冗談(1)

2階の、右奥の部屋。

階段を駆け上がって、扉を開けて、塩を投げる。


「臨・兵・闘・者・皆・陣・列・在・前・成」


相手もこっちに来る。攻撃する気だろう。

タイミングをみて、


パン


相手の攻撃を拍手で、攻撃を削る。

形代でちゃんと受けられたみたい。


カバンから、封印の力を込めた石を取り出して、速攻で怨霊に突っ込む。


「青龍・白虎・朱雀・玄武・勾陳・帝台・文王・三台・玉女、眠りつけ!」


(うううううううう!!!)


やっば、思ったより攻撃されている。

形代、耐え切れるか?


「神よ、神よ。お連れされ〜」


バチ、バチ


周りが燃えてる?

奏か。

奏の炎で怨霊の攻撃が相殺されている。


「永遠よと〜。終わりの果てで、お眠りください!」


消えた?

逃げてはない。


「ゲホ、ゲホ」


封印した、石に塩をかけて、縄で縛る。


ダッダダ


「大丈夫か?」


「なんとかね。援護、感謝しますわ」


「口調を戻していいやろ。無理すんなって、家まで送るわ」


「平気よ」


下手に親に見られるのはまずい。


「じゃあね。ちゃんと、約束守ってくださいよ」


早く帰ろう。


「待てや。絶対、倒れるで?」


「大丈夫でッ!」


痛い。


「おい!そないに、見つかりたくないのか?」


「当たり前でしょ」


「分かった。京内に行くからな」


「は?」


「あそこなら、祠近くで休んでたって言ったらええやろ」


「・・。一様、敵なのよ?」


「はー。祓は、嫌なんだろ? あそこ」


「なんのことよ?」


頭の痛みに構わず、睨む。


「そんな睨まんとって。祓は正しいで。
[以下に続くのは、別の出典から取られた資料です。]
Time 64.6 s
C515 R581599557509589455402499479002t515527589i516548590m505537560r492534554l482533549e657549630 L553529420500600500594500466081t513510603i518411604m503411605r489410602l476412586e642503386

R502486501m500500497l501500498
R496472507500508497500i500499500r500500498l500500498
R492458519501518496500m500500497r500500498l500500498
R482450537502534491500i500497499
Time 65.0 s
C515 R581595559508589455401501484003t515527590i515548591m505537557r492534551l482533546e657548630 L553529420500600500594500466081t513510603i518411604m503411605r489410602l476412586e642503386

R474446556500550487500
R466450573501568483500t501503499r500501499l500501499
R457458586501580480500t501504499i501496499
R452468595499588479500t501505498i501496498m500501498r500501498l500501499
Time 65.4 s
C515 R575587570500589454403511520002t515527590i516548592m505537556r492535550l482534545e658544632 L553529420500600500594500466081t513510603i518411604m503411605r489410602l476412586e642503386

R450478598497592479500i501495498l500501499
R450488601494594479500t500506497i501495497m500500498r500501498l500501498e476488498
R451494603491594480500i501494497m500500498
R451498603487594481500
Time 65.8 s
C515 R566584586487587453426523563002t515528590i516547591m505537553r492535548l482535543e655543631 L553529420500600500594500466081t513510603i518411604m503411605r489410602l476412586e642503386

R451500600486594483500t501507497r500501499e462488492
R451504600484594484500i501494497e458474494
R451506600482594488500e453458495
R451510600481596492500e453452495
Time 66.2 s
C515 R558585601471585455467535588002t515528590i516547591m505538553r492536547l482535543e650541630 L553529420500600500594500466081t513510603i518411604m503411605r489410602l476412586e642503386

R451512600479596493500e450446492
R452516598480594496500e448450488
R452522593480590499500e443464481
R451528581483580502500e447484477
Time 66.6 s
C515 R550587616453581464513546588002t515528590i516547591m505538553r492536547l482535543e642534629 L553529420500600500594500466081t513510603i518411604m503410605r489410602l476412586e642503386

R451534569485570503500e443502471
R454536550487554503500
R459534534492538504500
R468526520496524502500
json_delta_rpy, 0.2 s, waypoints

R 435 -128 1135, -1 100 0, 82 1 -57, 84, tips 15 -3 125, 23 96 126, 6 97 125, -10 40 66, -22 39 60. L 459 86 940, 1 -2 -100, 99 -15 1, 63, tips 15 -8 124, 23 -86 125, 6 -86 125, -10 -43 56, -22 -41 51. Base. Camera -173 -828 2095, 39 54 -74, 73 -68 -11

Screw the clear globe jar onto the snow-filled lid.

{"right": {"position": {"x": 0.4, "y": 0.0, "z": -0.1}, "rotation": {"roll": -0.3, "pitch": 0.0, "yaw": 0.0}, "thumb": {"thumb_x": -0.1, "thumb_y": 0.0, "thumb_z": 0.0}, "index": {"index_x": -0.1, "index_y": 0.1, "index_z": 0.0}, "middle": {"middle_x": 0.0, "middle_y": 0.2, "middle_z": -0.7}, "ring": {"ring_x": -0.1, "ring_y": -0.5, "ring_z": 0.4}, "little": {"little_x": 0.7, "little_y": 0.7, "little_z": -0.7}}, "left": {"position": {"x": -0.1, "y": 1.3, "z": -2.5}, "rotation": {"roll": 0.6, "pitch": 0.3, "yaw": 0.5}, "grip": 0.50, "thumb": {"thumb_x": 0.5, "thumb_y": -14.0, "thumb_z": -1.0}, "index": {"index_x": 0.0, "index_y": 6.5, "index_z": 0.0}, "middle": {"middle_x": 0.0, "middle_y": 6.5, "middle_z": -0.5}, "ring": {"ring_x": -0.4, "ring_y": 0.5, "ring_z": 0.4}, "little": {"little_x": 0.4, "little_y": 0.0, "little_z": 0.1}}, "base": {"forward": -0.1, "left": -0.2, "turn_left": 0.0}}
あっこはおかしい。

なあ、俺と駆け落ちしいひん? 俺のところに入れたる」


「何言っているわけ? 冗談は厳しいって」


「焦ってるってことは、少しは脈あんの?  はっはは。まじで、焦ってるんやん。てか、まじで頭回ってへんがな。諦めて、京内行くでー」


・・・。

いや、さっきのマジな目だったよね?

温度差についていけないんだけど。


「いい」


「はぁ? 絶対熱と、さっきのでしんどいやだろ? 親神様だって、喜びはる」


それとも、山口の言うとおり、熱でおかしいのか?

そうだよね。うん。そうに決まっている。

ってことは、今めっちゃ恥ずかしいことになってない? 冗談に反応しているって。


「顔が百面相してはるでー。行くぞー」


「はー。分かりましたよ。朝には帰りますわよ」


そう言って、空き家から出て神社に向かう。


「学校が始まってから、帰り」


「なんで?」


「いや。うーん? まあ、それが祓のええ所やし? まあ、ええやだろ?」


「理由教えてよ」


「いやや」


いや、気になるんだよ。

何度聞いても、無駄だったので諦めた。

その後は無言で神社に向かった。